Едва мы вышли на газон, как случилось неприятное происшествие, которое могло бы окончиться неблагополучно. При приближении своей госпожи сенбернар, мирно отдыхавший в залитом солнцем углу, приготовился приветствовать ее, – но, заметив нас, вдруг остановился со зловещим рычанием, и, прежде чем мисс Клер успела произнести предупредительное слово, он сделал пару громадных скачков и бросился дико на Лючио, как будто намереваясь разорвать его в клочки. Лючио с удивительным присутствием духа схватил его за горло твердой рукой и отстранил. Мэвис смертельно побледнела.
– Я возьму его! Он меня послушается! – крикнула она и положила свою маленькую ручку на шею собаки.

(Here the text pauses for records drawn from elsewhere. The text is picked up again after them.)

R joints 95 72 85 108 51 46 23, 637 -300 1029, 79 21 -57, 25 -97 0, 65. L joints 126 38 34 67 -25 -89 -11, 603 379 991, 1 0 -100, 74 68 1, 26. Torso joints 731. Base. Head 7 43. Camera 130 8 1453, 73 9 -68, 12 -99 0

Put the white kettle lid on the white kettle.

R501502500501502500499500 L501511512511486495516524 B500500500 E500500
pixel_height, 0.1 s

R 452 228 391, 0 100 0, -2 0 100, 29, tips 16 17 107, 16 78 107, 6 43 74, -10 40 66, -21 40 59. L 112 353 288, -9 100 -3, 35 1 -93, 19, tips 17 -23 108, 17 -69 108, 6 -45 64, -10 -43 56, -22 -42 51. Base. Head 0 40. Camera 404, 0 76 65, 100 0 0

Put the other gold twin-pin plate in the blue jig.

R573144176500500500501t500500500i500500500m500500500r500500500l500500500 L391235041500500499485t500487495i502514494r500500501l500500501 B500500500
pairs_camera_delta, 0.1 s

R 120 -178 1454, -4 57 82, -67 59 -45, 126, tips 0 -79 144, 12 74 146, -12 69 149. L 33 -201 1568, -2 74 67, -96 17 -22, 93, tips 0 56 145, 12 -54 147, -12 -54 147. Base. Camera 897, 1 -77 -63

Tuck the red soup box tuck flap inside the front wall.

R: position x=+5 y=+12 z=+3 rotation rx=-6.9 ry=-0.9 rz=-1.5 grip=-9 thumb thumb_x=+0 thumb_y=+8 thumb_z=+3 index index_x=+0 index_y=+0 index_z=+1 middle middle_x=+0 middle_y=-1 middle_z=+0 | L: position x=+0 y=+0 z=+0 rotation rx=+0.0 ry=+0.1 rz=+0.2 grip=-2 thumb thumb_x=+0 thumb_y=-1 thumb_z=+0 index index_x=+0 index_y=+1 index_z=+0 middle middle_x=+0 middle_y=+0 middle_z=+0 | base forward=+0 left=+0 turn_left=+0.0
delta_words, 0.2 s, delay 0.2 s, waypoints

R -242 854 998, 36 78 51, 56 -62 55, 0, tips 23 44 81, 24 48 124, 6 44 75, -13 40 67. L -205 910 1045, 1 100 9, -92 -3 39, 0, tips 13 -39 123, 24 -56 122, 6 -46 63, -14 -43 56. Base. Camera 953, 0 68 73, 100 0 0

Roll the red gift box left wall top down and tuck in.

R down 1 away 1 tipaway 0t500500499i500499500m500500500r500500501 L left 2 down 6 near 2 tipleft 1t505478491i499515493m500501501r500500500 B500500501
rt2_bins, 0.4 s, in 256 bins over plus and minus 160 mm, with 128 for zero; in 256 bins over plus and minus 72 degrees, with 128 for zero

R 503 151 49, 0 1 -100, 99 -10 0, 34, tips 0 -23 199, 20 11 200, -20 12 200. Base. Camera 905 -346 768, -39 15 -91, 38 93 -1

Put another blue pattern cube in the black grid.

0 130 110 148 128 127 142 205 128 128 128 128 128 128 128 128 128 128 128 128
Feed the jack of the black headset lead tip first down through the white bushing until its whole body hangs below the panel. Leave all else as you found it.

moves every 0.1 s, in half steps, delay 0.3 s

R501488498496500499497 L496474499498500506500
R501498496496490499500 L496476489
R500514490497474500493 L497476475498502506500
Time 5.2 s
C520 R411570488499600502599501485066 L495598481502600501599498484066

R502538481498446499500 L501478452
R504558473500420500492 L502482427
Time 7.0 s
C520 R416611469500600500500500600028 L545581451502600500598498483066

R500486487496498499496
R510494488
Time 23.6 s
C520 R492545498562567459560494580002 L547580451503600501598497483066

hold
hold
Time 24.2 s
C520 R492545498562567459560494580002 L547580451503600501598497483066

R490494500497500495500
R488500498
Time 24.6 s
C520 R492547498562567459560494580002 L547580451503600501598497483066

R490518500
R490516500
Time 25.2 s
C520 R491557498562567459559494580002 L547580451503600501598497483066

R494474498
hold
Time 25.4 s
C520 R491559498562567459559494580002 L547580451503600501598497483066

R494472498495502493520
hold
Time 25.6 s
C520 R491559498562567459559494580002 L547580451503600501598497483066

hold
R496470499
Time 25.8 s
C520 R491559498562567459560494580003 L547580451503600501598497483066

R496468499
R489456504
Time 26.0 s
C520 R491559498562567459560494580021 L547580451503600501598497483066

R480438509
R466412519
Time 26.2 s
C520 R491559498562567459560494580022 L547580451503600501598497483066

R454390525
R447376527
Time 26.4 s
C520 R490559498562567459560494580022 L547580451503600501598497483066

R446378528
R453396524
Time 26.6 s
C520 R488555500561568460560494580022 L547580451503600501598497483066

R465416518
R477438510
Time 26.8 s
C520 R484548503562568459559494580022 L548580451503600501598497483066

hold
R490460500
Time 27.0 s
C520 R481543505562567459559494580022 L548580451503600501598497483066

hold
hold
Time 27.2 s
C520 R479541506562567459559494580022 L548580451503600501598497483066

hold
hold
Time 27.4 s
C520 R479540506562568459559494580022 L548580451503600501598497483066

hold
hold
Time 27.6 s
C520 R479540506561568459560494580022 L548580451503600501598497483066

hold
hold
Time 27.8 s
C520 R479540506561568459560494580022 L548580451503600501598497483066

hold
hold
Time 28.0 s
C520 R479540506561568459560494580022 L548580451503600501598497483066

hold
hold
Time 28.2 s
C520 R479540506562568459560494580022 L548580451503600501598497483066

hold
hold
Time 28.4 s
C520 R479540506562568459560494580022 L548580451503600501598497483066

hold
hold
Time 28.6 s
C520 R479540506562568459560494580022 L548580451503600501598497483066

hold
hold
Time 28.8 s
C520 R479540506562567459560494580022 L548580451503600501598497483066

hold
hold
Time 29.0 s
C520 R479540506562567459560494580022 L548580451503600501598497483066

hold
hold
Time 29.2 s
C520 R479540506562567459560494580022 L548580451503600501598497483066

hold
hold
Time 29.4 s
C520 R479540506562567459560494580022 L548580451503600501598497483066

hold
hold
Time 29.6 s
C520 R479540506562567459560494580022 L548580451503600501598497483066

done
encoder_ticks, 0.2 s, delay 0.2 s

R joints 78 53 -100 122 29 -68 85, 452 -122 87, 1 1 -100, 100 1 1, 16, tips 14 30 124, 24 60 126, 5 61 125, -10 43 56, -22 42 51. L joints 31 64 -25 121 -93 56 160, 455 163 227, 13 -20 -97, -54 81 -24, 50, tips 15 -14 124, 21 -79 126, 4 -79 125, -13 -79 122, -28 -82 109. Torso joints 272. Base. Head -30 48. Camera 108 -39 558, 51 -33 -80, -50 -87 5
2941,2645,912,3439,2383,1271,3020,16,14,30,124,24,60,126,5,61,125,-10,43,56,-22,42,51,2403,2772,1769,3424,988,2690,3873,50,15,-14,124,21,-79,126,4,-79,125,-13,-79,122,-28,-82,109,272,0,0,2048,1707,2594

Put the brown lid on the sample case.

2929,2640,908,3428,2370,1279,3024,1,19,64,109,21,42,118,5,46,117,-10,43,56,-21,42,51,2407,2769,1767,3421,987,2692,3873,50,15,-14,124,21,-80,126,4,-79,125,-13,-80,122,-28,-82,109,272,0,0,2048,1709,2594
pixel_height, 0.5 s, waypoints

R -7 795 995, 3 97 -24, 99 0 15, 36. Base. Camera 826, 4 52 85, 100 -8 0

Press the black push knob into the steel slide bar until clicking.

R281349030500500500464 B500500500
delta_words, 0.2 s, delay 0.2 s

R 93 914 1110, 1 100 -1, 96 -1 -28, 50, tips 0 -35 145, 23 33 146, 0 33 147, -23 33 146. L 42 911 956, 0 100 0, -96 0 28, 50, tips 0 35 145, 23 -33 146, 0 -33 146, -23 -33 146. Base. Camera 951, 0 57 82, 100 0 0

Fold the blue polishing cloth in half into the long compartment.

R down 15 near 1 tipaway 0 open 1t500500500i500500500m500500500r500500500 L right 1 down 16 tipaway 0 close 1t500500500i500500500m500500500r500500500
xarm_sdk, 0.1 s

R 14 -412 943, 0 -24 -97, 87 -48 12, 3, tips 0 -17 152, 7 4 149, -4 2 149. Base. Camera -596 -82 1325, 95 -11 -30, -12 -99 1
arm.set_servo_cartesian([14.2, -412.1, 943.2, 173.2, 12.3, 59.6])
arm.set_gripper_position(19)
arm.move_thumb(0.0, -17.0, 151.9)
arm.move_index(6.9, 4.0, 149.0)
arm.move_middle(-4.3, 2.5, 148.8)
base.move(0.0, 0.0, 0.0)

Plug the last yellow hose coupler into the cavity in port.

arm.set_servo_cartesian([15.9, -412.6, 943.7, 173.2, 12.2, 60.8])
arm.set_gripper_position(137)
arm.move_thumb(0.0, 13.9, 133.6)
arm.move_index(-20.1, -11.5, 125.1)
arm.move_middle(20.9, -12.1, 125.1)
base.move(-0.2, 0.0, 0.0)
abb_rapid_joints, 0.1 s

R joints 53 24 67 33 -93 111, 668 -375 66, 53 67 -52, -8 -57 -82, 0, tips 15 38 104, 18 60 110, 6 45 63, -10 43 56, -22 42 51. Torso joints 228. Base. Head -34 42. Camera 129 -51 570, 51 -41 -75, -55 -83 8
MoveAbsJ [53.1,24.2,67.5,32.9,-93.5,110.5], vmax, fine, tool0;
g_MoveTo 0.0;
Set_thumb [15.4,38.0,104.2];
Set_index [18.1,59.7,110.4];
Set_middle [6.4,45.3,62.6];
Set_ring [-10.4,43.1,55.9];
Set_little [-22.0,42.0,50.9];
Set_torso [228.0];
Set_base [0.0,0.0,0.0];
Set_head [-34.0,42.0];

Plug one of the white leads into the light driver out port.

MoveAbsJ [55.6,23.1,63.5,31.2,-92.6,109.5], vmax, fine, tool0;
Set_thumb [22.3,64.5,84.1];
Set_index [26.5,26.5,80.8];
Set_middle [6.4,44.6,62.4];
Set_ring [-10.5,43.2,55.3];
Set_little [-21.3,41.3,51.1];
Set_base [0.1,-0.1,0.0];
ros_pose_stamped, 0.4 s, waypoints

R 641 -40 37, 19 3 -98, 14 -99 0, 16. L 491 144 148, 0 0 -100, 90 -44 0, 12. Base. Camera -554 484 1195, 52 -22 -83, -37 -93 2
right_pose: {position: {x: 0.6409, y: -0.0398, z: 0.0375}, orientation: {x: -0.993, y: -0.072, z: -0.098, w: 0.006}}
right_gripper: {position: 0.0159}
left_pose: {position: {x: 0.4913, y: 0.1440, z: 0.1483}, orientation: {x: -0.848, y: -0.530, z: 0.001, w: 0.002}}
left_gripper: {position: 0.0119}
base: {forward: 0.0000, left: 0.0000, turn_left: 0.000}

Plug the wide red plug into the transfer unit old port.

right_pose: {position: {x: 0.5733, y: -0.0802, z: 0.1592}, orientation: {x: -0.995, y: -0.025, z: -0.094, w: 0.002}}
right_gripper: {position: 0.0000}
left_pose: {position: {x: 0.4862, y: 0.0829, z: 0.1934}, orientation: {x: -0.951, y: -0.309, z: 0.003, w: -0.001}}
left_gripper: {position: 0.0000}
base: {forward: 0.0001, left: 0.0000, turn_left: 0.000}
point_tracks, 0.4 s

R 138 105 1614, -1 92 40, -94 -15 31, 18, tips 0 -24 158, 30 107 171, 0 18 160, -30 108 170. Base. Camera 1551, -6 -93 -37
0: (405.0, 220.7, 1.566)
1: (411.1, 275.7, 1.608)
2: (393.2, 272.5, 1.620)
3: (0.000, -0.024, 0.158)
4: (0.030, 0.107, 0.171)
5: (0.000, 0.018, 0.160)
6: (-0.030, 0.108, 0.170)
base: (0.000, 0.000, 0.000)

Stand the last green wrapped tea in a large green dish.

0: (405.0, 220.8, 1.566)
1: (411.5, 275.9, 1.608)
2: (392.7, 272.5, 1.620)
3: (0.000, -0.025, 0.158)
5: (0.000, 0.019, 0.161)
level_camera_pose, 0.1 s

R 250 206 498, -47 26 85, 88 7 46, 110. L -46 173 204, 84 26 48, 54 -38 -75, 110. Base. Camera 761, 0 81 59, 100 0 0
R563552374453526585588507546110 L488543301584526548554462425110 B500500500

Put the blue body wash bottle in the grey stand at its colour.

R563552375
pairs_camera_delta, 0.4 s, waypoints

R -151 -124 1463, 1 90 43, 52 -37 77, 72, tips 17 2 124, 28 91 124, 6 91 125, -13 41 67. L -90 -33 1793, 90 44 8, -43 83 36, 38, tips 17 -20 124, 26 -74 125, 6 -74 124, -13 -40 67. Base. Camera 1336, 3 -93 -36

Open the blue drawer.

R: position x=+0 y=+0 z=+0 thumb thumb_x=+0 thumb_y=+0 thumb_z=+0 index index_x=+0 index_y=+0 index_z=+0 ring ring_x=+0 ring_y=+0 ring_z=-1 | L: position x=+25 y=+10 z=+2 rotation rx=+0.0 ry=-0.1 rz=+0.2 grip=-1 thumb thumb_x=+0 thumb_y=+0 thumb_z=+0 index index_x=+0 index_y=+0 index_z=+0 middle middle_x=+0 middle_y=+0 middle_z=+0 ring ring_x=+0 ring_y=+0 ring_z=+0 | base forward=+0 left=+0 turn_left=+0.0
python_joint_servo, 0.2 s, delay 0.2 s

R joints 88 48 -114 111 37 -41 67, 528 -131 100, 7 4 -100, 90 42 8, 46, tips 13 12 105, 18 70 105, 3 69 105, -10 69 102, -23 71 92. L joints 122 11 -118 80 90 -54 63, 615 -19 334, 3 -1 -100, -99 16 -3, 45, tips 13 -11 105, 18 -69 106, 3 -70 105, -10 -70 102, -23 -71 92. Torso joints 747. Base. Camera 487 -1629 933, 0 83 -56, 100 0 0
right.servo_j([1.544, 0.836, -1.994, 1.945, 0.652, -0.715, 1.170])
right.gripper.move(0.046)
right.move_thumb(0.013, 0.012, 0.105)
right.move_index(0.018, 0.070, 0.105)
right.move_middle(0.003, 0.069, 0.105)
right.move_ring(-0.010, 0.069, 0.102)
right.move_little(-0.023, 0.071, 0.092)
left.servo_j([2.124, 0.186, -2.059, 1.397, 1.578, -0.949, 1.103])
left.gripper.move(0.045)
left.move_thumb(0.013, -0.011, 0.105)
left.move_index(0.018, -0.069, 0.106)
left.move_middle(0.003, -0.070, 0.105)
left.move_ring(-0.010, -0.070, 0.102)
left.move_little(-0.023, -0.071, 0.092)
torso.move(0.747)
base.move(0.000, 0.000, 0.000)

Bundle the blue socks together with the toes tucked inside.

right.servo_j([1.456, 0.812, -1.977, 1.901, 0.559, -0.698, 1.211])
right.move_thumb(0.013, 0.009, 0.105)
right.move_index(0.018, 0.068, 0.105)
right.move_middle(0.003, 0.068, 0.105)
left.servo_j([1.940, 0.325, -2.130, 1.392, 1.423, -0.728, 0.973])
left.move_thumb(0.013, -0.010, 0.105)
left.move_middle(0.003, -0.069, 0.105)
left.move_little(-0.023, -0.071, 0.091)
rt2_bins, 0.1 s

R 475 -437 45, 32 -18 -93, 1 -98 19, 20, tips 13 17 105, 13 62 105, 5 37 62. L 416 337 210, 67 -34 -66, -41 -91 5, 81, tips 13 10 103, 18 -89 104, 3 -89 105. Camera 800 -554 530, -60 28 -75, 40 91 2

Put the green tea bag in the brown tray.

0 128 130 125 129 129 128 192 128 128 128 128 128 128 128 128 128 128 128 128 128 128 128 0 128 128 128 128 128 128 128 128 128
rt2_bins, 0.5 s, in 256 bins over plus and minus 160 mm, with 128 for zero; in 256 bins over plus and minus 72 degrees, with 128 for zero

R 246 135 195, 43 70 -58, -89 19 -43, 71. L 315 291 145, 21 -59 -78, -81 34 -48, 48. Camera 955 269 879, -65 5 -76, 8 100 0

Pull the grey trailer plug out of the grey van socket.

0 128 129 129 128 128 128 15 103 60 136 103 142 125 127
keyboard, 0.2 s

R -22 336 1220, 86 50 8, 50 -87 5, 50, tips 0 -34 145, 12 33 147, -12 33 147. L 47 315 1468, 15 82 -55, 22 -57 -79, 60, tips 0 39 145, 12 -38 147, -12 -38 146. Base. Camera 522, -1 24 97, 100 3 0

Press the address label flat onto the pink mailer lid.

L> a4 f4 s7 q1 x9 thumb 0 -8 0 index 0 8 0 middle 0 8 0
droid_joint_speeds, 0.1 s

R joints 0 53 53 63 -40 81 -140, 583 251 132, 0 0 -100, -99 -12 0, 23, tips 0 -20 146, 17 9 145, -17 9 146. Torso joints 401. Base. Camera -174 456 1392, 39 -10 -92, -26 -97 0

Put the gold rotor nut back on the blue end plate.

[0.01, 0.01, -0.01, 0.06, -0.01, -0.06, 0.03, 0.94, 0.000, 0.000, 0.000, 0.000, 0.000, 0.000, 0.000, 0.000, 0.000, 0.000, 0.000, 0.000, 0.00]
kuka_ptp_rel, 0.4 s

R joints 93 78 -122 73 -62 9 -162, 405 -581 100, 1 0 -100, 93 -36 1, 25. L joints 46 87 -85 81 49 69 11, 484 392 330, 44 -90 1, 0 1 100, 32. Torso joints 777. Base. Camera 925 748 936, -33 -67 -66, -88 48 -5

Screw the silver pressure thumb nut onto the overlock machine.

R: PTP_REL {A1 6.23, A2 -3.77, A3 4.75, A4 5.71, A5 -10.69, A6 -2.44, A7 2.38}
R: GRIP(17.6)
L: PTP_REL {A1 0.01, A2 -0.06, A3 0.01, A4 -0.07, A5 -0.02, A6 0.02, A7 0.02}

– Долой, Император! Долой! Как ты смеешь!
В один момент Император очутился на земле и припал униженно к ее ногам, тяжело дыша и дрожа всем телом. Она держала его за ошейник и смотрела на Лючио; тот был совершенно спокоен, хотя в его глазах сверкали зловещие огоньки.
– Мне очень досадно, – промолвила она тихо, – я забыла, вы сказали мне, что собаки вас не любят. Но какая странная антипатия! Я не могу понять. Император обыкновенно так благодушен, я должна извиниться за его дурное поведение – это так на него не похоже. Надеюсь, он не причинил вам вреда?
– Нисколько! – любезно возразил Лючио. – Надеюсь, я не причинил вреда ему или расстроил вас?
Она ничего не ответила и увела сенбернара. Пока она отсутствовала, лицо Лючио омрачилось и приняло жестокое выражение.
– Что вы о ней думаете? – спросил он отрывисто.
– Едва ли я знаю сам, – ответил я рассеянно. – Она совсем иная, чем я ее себе представлял. Но ее собаки довольно неприятная компания.
– Они – честные животные, они, несомненно, привыкли быть чистосердечными со своей госпожой и поэтому протестуют против олицетворения лжи.
– Говорите о самом себе! – сказал я сердито. – Они протестуют главным образом против вас.
– Разве я этого не видел? И разве я не говорил о самом себе? Не думаете ли вы, что я назвал бы вас олицетворением лжи, если б даже это была правда! Я не могу допустить такой невежливости. Но это я – воплощение лжи, и, зная это, я сознаю это, что дает мне некоторое право на честность и на то, чтобы быть выше обыкновенного уровня людей. Эта женщина – лавроносец, олицетворенная правда! Только подумайте! Она не претендует быть чем-нибудь другим, как тем, что она есть! Неудивительно, что она знаменита!
Я ничего не сказал, и как раз предмет нашего разговора – Мэвис Клер – возвратилась, спокойная и улыбающаяся, с тактом и грацией прекрасной хозяйки, прилагающая все старания, чтобы заставить нас забыть яростный поступок ее собаки. Она водила нас по прелестным извилистым дорожкам сада, буквально представляющего собой беседку из молодой весенней зелени. Она говорила с легкостью, блеском и умом с нами обоими; однако я заметил, что, изучая Лючио с тайным интересом, она следила за его взорами и движениями более из любопытства, чем из расположения. Пройдя тенистую аллею сводом из распускающегося душистого чубучника, мы очутились на открытом дворе, вымощенном синей и белой черепицей, в центре которого возвышалась живописная голубятня, построенная в виде китайской пагоды.
Остановившись, Мэвис ударила в ладоши. Целое облако голубей, белых, серых, бурых и пестрых, ответило на призыв, кружась вокруг ее головы и спускаясь группами к ее ногам.